Облизывает и без того влажные губы, залипаю на широкие движения языка и ощущаю загоняемые в меня пальцы. Сам двигаюсь, сам на них насаживаюсь… пока он выцеловывает шею и плечо, наслаждаясь дрожью, не начинает перекатывать мои яйца. На пике подкатившего сладкого прихода ярко кончаю до звёзд в глазах, как девственник, от одних ласк, трясутся бедра и руки, а эта сволочь довольно скалится и тут же вгоняет на полную длину.

Вот люблю его!

Чувствует каждый полутон моих желаний, считывает и на исполнение. Неутомимый, жадный и горячий, сейчас берёт жёстко, снимая крик за криком с моих губ. Дышать забываю, в меня воздух толчками вбивают через зад… Хочу левее, член поршнем влево, хочу остроты — эхом прикусывает плечо и добавляет к стволу пальцы, хочу грубости — сжимает волосы на затылке или заламывает руку.

Хочу! Всего! Всегда!

На подступах к очередному наслаждению почти одновременно, не сговариваясь, кончаем. Меня обжигает внутри, но на меньшее я уже не согласен.

— Как… мы… сюда попали? — расслабляюсь, облизывая сухие губы, наконец-то свожу колени вместе, пока Вик нас обтирает влажным полотенцем. — Дай воды!

— Серый волк принёс, — усмехается и протягивает мне кружку кисловатого насыщенного морса. Пью с неприличным стоном.

— Ещё! — отбираю кувшинчик и осушаю за минуту. — Ещё есть?

— Полно! Здесь уже пол Салана побывало. Запасов на весь гон. Гном твой чуть не затоптал.

— А… трупы?

— Какие трупы? — Вик допивает последний глоток и ложится рядом, вытягиваясь всем телом. — Трупы не приходили.

— Ты к допросу, что ли готовишься? — хмурюсь. — Что Славка сказал? Опять я влип?

— С чего бы? Живых не осталось, а те, кто успел смыться, точно в суд не подадут. Кстати, а тебя ещё пара минут…

— Чтобы сбежать? — тихо угараю, а сам прислушиваюсь к ритмам в сердце.

— Чтобы позу выбрать.

— Я сверху, — говорю, не задумываясь.

— А я… глубоко в тебе, — рычит глухо и опрокидывает на лопатки.

— Да не так сверху, чтоб тебя!

Чтоб я еще раз в гон с ним в одной комнате остался — да не за что! Я думал это моя братия на сексе помешана, и по природе своей мы не скованы комплексами и стыдом, нам больше по вкусу страсть и похоть, а с этим то что ни так?! Оборотень же! Вроде солидный парень, вожак… Я еще долго буду просыпаться от его «Ну еще разочек, я хочу…» Затрахал! В прямом смысле слова. И как член себе не стер?.. И в нижнюю же ни в какую, принципиальный попался.

Выползаю на крыльцо когда рассвет уже лижет землю, добавляя миру красок.

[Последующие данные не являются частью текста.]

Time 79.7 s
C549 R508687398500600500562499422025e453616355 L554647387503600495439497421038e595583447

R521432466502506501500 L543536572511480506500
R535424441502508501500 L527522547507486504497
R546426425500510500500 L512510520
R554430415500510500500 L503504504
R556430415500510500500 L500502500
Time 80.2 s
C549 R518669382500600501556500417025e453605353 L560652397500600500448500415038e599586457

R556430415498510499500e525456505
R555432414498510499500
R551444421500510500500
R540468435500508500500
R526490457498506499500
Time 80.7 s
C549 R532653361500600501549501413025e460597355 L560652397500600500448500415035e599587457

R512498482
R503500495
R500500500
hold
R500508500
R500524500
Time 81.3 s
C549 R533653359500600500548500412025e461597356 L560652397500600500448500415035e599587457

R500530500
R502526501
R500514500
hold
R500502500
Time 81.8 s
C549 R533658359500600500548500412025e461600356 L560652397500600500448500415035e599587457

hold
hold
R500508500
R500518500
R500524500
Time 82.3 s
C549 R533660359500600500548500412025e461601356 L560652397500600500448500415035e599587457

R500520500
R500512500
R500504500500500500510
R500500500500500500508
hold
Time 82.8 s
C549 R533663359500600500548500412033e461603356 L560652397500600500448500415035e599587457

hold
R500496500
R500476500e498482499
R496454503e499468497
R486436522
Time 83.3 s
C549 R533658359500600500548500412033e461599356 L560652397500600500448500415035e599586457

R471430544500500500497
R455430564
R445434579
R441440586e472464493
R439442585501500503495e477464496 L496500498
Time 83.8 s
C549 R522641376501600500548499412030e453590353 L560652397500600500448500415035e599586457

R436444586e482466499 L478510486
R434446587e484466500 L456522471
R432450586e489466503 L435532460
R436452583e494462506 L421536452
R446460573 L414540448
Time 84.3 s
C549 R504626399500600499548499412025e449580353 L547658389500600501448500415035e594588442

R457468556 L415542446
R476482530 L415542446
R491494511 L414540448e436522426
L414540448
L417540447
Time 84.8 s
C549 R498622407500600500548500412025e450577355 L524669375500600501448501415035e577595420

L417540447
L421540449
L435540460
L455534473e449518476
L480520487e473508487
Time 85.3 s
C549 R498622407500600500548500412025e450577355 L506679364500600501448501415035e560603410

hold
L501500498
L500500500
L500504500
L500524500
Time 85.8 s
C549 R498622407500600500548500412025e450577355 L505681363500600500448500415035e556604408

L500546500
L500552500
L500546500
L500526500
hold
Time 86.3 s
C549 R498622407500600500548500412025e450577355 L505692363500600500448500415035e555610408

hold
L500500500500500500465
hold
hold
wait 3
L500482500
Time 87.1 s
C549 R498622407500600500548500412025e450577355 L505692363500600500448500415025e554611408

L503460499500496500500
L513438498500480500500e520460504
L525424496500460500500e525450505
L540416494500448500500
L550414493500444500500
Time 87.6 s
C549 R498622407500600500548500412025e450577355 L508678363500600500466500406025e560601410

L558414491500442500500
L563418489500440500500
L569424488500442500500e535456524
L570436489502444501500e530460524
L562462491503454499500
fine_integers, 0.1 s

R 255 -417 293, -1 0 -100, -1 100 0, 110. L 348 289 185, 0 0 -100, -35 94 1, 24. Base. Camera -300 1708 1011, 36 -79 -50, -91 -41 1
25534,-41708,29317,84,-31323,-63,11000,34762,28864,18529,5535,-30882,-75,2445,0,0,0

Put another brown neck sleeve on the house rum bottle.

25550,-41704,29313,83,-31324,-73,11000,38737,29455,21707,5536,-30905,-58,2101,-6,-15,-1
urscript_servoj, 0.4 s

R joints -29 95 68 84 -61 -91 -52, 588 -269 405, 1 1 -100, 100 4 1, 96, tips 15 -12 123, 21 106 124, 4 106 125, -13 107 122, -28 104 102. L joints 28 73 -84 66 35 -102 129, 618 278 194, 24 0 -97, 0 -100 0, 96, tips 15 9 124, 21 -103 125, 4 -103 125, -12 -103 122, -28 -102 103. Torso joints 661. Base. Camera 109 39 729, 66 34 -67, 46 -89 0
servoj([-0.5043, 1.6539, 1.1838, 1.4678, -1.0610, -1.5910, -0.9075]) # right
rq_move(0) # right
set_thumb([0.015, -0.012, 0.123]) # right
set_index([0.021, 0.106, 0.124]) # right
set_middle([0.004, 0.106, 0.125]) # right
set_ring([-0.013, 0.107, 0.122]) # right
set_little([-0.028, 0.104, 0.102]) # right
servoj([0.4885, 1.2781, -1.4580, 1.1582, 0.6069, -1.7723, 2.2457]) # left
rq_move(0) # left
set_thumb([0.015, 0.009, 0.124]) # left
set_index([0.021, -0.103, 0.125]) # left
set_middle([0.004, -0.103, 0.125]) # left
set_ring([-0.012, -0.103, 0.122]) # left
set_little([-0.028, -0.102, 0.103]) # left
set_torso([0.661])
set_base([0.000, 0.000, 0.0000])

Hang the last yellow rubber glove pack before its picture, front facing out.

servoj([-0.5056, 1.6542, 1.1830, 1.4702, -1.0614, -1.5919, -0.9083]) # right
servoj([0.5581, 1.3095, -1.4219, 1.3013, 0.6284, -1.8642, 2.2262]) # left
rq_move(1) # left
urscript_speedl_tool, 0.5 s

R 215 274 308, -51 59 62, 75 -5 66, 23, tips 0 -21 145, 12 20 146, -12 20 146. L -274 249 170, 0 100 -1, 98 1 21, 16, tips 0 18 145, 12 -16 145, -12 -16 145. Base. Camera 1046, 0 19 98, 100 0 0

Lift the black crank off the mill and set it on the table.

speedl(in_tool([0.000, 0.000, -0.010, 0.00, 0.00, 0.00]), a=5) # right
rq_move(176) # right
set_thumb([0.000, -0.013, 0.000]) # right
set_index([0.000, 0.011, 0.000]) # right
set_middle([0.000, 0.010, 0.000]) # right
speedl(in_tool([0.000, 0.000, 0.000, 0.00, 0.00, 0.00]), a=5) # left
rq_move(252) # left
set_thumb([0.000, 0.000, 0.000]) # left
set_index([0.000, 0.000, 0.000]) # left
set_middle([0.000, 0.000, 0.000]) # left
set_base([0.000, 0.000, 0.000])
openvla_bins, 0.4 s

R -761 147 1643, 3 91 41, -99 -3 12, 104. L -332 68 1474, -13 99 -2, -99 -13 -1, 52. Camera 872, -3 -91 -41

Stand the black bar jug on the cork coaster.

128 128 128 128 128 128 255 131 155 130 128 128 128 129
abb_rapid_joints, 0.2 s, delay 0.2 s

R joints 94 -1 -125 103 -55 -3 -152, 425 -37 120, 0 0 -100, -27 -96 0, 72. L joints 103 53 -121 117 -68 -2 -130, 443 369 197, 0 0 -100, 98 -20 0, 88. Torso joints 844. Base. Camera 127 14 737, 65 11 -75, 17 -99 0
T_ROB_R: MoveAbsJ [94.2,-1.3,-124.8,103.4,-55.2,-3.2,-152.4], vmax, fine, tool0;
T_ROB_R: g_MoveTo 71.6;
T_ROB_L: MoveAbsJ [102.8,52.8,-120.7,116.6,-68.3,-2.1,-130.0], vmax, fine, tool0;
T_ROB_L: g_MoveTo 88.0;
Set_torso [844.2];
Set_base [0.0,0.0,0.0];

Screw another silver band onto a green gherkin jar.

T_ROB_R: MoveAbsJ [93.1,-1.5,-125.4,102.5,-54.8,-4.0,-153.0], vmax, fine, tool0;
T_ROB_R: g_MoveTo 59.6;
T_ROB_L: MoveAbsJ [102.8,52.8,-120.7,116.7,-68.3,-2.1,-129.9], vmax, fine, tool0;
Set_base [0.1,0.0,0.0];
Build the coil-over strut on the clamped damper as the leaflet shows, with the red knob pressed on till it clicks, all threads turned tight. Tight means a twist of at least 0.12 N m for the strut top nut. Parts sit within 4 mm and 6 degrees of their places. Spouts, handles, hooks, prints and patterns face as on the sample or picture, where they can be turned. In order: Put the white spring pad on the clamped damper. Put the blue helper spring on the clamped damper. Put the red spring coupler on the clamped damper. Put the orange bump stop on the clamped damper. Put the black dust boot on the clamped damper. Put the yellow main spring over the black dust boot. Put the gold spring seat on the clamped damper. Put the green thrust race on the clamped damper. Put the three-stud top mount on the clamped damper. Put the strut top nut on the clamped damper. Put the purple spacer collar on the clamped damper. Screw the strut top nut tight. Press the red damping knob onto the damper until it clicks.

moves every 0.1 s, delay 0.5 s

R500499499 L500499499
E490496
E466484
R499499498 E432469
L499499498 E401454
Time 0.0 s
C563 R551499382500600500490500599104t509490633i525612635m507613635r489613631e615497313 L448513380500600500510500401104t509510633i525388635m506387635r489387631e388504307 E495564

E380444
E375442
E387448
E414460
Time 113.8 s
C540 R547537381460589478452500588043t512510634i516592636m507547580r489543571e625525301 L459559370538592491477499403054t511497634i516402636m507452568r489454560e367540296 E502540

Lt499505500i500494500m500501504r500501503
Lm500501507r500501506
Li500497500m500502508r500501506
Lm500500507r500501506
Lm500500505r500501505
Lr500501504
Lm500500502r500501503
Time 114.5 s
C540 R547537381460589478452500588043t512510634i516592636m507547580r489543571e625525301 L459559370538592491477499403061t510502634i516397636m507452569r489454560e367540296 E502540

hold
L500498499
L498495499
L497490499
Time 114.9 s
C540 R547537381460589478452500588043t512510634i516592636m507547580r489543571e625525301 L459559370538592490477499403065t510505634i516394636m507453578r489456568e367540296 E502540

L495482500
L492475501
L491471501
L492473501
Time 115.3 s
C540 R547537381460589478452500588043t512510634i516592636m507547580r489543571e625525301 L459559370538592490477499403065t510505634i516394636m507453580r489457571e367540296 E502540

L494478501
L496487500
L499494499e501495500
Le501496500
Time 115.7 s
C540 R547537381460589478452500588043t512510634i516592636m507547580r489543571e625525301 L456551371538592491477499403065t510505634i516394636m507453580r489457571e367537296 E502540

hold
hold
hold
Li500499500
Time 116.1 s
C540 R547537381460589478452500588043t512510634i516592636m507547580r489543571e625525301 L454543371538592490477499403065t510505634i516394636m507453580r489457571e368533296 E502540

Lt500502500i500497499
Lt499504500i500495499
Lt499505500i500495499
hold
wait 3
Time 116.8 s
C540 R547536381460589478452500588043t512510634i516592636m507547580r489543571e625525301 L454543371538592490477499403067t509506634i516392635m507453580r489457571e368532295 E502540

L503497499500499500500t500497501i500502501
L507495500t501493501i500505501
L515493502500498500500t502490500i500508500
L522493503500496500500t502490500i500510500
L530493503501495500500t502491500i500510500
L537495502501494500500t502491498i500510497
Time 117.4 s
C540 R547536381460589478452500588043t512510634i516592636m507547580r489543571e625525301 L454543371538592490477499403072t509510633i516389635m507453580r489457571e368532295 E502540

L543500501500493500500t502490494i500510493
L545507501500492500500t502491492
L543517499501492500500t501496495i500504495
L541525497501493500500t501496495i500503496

Осторожно присаживаюсь на холодные деревянные ступени (готов поспорить от жопы пошел пар при соприкосновении со льдом), кутаюсь в Викову куртку, зарываясь носом в пушистый мех, надеюсь он его не из себя вычесал, щурясь подслеповато на солнце, выставляю перед собой ствол, плавно спуская предохранитель.

— Попробуете подойти, черти одинаковые, перестреляю всех до седьмого потомка, — предупреждаю вежливо, голос все еще подхрипывает, тело в ознобе, трясет от слабости, еще долго будут отходняки, сила возвращается неохотно, грубо набивая каналы словно песком, а не привычно жидкостью.

Два серых облака, присыпанных снегом таращатся на меня из-под сугроба, недовольно рычат и по прижатым ушам и печальным глазам-бусинам видно — зовут вожака. Боятся, что я мог его убить. А я мог. Каждую секунду могу, ведь этот неправильный оборотень забыл, к кому можно спиной поворачиваться, а к кому нет.

Вик выходит следом, в волчьей шкуре, с разбега, перепрыгнув мне через голову и задев капюшон, что тот наполз на глаза, плюхается в здоровенный сугроб, разгребая его лапами. Счастья полные… штанов нет.